Hi @lulu12132017 & @robieta,

I really need your help to get a solution for this, because I need to use the tensorflow object detection API in my master's project.

robieta · 2018-04-23T20:17:07Z

I'm going to close this and refer you to the tensorflow StackOverflow, as this appears to be a configuration issue rather than a clear bug in the object detection code.

If you think we've misinterpreted a bug, please comment again with a clear explanation, as well as all of the information requested in the issue template. Thanks!

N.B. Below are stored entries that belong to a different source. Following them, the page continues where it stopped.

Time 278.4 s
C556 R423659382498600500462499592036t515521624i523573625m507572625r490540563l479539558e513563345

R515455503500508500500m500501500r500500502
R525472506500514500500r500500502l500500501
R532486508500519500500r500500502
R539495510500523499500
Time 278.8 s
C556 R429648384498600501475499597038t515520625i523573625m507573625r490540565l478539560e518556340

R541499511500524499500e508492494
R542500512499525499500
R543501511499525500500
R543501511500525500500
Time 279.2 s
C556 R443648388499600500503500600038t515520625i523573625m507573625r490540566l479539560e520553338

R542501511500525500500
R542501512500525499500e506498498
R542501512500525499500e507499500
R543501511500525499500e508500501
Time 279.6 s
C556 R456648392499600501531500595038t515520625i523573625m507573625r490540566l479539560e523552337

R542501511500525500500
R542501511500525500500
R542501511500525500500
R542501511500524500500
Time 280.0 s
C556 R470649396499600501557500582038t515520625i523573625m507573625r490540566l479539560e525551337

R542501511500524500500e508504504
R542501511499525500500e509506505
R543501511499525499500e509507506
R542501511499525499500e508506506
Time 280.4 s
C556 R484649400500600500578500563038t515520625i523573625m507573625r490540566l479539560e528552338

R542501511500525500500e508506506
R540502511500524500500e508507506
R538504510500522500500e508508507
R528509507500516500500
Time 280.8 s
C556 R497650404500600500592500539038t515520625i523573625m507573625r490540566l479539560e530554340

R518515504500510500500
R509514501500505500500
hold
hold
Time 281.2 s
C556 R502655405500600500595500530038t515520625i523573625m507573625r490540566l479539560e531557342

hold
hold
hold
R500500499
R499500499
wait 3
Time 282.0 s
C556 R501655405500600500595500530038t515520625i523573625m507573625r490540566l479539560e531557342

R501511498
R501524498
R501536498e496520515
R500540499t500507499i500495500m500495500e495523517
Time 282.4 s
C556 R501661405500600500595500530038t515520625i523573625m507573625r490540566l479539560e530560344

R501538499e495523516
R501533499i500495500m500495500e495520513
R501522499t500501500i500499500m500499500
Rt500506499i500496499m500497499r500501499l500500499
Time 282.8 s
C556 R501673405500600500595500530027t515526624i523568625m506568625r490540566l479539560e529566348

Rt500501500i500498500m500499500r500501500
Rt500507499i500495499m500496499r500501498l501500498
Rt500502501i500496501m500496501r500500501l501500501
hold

SarvMangal · 2018-05-07T09:31:05Z

Although the issue is closed by Robieta, the solution isn't available anywhere. There are multiple bugs on this issue with no suggestion what the configuration is and what is the real way of solving this. Please help.

hedeya1980 · 2018-05-07T20:34:56Z

Hi @SarvMangal,
I agree with you.
We need help by getting a real way of solving this.
Even after I followed @robieta's advice and posted at StackOverflow, I haven't received any replies yet.
Here is my Stackoverflow post:
https://stackoverflow.com/questions/50009709/assertion-failed-error-when-using-tensorflow-object-detection-api-to-fine-tune-t

SarvMangal · 2018-05-07T23:55:00Z

Isn't there any way of reopening this thread? Or I will add one more issue with all the required details. Even if it is a configuration issue, the documentation is just not enough to help us solve the problem.

…

On Tue 8 May, 2018, 2:05 AM hedeya1980, ***@***.***> wrote: Hi @SarvMangal <https://github.com/SarvMangal>, I agree with you. We need help by getting a real way of solving this. Even after I followed @robieta <https://github.com/robieta>'s advice and posted at StackOverflow, I haven't received any replies yet. Here is my Stackoverflow post: https://stackoverflow.com/questions/50009709/assertion-failed-error-when-using-tensorflow-object-detection-api-to-fine-tune-t — You are receiving this because you were mentioned. Reply to this email directly, view it on GitHub <#3972 (comment)>, or mute the thread <https://github.com/notifications/unsubscribe-auth/AUNFigk--1MPYemBxoLQrVF3s8PsxYJxks5twLAngaJpZM4TTVyi> .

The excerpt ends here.